Mas será que esta imaginativa realidade está muito distante da nossa?

Há muitos anos que os humanos comem insetos. No mundo ocidental deixámos de o fazer em determinada altura da nossa história, mas esta é uma tendência que teremos de voltar a incluir na nossa dieta semanal. A entomofagia (prática de comer insetos) tem prevalecido em todo o mundo como um hábito secular e saudável. Os países no mundo onde mais se comem insetos são: a República Democrática do Congo, o Congo, a República Centro-Africana, os Camarões, o Uganda, a Zâmbia, o Zimbabué, a Nigéria e a África do Sul, mas este tipo de alimentação estende-se a todos os continentes, como a Ásia, América ou Europa. Estes são apenas nove de mais de 150 nações onde a entomofagia é praticada regularmente e onde a sua popularidade está em constante crescimento. Os insetos mais consumidos incluem lagartas, grilos, gorgulhos e gafanhotos, etc.

Estima-se que em 2050, a Terra terá perto de 10 mil milhões de pessoas. A alimentação saudável e em quantidade será um dos maiores problemas da humanidade e a procura de proteína excederá a capacidade de a obter. A proteína é um dos principais combustíveis para o funcionamento do nosso corpo, são as moléculas orgânicas mais abundantes nas nossas células e fundamentais para a estrutura e função celular. Sem elas, o corpo não consegue produzir alguns dos aminoácidos essenciais de que necessitamos para viver. Para a nossa sobrevivência a longo prazo, precisaremos de aumentar a produção alimentar e, ao mesmo tempo, diminuir as nossas emissões de carbono. Para tal teremos globalmente de inovar na produção de alimentos e no que pensamos sobre os alimentos.

Em Portugal

Segundo a DGAV, desde dia 28 de junho 2021, já se podem comercializar insetos inteiros, não vivos, ou moídos em farinhas em Portugal.

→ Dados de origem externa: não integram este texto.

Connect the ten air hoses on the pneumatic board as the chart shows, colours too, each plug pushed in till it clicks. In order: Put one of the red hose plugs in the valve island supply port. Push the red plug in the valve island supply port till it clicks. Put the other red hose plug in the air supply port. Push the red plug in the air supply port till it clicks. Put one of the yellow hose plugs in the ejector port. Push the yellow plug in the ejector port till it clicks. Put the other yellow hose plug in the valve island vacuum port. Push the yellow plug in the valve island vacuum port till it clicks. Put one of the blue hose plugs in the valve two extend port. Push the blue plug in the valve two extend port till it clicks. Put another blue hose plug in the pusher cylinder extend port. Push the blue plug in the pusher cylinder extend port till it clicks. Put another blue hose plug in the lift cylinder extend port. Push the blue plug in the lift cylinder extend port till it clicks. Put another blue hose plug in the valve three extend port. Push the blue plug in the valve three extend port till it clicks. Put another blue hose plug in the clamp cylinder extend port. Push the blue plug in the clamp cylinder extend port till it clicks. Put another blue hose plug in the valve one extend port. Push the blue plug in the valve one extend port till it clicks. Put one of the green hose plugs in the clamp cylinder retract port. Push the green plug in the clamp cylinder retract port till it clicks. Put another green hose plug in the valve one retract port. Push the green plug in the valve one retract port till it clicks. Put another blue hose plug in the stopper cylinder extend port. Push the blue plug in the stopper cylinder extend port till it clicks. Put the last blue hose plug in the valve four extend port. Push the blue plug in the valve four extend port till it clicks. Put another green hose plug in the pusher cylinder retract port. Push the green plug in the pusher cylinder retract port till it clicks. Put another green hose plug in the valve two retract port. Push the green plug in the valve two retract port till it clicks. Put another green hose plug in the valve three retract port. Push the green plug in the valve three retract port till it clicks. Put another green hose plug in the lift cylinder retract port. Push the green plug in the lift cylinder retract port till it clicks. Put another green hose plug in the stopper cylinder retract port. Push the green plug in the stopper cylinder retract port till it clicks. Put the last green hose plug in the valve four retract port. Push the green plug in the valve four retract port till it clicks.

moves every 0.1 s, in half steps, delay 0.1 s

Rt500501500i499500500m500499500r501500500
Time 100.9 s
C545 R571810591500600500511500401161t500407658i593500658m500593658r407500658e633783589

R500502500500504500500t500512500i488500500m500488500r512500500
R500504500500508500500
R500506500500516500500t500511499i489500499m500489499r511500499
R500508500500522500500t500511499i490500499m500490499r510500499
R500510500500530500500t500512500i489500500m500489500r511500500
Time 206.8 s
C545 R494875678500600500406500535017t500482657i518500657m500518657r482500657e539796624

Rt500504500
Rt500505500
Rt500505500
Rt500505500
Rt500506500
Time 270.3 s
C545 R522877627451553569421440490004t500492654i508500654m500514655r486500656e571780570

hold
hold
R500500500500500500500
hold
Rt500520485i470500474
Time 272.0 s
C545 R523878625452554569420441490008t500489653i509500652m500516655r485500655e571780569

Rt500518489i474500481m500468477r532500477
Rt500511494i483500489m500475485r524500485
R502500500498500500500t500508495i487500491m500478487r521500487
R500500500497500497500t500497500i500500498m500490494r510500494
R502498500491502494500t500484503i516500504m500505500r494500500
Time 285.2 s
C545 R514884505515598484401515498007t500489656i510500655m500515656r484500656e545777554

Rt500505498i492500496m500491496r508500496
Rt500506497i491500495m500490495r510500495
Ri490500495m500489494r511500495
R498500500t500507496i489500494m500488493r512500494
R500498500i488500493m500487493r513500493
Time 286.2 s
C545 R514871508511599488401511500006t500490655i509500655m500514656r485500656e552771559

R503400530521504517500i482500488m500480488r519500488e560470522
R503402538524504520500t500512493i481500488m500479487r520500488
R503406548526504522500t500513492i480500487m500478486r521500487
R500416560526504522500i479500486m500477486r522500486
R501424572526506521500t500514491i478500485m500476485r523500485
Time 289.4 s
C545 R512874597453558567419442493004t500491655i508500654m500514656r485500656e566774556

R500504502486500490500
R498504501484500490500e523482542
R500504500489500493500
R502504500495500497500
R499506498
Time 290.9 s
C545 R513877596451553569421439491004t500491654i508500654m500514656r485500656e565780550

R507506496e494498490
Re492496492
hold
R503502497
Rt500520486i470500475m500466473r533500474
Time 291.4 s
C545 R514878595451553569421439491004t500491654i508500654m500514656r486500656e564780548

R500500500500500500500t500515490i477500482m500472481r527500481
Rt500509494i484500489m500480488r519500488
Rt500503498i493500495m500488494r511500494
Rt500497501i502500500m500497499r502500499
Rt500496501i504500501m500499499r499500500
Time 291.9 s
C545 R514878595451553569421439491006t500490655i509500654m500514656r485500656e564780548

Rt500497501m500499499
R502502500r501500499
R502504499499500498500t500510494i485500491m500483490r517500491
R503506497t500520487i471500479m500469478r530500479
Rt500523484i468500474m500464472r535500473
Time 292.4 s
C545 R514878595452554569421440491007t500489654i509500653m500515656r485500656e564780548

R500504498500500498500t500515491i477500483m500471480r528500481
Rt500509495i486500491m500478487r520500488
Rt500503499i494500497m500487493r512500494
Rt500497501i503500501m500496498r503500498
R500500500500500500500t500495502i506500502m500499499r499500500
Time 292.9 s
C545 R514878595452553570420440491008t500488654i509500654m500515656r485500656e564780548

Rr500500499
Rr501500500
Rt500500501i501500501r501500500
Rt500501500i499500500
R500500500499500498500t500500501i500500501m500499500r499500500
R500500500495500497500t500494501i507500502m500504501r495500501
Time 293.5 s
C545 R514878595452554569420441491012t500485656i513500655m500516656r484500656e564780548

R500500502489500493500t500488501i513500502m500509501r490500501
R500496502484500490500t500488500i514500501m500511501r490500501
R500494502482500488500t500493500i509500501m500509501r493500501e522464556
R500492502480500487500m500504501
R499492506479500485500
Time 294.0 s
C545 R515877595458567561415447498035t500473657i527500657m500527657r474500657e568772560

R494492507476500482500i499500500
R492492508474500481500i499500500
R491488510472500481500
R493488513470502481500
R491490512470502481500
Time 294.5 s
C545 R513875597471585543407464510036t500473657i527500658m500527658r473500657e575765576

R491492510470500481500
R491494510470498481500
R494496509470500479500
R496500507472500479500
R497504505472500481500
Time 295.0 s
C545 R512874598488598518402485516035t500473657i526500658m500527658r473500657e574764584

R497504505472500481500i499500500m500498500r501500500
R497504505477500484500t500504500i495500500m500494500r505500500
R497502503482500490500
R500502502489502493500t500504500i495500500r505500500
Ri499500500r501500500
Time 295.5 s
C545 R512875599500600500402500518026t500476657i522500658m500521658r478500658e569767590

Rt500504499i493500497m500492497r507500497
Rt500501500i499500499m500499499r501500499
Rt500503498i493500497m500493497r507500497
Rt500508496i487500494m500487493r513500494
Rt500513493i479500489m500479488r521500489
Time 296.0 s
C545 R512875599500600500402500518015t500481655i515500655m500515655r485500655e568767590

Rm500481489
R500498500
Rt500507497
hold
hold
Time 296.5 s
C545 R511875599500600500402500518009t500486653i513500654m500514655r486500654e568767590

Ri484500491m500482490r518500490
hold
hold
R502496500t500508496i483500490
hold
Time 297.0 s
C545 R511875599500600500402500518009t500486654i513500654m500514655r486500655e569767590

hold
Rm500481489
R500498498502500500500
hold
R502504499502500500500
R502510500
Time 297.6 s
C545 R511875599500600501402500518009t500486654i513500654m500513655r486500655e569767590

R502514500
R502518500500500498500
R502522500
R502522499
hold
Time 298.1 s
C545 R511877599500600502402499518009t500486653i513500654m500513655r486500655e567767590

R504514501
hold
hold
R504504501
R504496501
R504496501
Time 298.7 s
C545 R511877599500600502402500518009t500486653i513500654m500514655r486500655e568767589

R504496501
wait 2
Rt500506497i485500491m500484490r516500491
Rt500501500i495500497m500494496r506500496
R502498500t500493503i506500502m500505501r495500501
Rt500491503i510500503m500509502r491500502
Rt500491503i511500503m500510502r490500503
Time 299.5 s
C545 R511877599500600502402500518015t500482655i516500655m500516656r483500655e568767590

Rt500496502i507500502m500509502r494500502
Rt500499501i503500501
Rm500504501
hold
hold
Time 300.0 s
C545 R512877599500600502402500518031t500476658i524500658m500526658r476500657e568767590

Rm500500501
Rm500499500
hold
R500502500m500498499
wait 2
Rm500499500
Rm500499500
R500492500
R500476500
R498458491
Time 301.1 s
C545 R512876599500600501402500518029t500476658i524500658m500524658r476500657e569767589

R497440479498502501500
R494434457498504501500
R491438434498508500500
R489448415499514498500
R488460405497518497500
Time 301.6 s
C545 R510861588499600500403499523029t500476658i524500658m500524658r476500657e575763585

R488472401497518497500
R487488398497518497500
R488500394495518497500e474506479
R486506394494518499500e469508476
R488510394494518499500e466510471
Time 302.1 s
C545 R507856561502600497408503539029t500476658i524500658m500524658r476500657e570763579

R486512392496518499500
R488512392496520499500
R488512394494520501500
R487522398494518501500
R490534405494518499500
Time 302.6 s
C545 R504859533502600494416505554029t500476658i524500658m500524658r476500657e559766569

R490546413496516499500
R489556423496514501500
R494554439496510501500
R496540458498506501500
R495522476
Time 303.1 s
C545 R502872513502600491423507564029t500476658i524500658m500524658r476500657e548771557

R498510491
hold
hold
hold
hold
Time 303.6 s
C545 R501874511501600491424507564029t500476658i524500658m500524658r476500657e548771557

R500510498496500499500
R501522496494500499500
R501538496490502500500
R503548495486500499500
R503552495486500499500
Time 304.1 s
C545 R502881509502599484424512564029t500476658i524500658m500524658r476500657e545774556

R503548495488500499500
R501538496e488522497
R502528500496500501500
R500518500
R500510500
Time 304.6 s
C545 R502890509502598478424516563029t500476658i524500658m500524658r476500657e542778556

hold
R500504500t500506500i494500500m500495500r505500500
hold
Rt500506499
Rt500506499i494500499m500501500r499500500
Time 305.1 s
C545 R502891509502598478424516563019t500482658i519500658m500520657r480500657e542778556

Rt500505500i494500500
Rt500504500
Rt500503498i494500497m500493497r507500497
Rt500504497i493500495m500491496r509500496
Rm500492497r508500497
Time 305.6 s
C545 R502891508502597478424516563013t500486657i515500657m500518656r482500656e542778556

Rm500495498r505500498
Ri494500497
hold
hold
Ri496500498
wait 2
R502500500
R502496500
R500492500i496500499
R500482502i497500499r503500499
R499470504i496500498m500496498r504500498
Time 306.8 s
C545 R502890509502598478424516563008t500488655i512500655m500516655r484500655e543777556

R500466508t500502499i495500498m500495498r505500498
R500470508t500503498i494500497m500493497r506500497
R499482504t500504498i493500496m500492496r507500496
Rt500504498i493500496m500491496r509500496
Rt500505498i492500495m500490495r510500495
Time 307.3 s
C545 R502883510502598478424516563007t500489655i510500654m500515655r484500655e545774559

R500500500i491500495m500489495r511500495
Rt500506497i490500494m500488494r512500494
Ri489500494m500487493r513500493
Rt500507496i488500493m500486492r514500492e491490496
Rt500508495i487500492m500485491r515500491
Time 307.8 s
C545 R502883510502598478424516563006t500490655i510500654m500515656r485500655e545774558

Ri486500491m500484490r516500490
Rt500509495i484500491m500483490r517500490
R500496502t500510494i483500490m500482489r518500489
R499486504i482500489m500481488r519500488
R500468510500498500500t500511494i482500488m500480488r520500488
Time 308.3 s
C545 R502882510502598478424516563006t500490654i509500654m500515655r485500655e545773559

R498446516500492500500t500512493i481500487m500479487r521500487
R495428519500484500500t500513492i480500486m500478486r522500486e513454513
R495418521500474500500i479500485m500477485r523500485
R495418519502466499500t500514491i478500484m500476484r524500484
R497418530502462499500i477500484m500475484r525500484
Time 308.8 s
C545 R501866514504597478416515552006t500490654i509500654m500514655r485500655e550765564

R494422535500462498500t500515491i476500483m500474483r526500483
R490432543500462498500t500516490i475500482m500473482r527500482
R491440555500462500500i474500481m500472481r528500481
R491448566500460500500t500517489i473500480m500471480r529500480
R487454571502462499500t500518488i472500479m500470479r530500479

As espécies no mercado são: Acheta domesticus e Gryllodes sigillatus (duas espécies de grilos); Alphitobius diaperinus (besouro); Apis mellifera male pupae e Tenebrio mollitor (duas espécies de larvas); e Locusta migratória e Schistocerca Gregaria (duas espécies de gafanhotos).

Algumas empresas portuguesas estão a criar larvas de insetos que transformam em farinhas para incorporar em bolachas, pão, patés, barras energéticas, pães, massas, bases de pizza, crackers, snacks, chocolates, massas, granolas, etc.

Já está em vigor uma diretiva que autoriza a integração de insetos nas rações para peixes produzidos em aquacultura e a expectativa é que o mesmo aconteça para a produção de aves num futuro próximo. E à medida que a legislação vai sendo aprovada e a cultura alimentar se for alterando, a chegada dos insetos às nossas refeições começa a tornar-se cada vez mais uma realidade. Este é um setor ainda em desenvolvimento, mas em crescente dinâmica.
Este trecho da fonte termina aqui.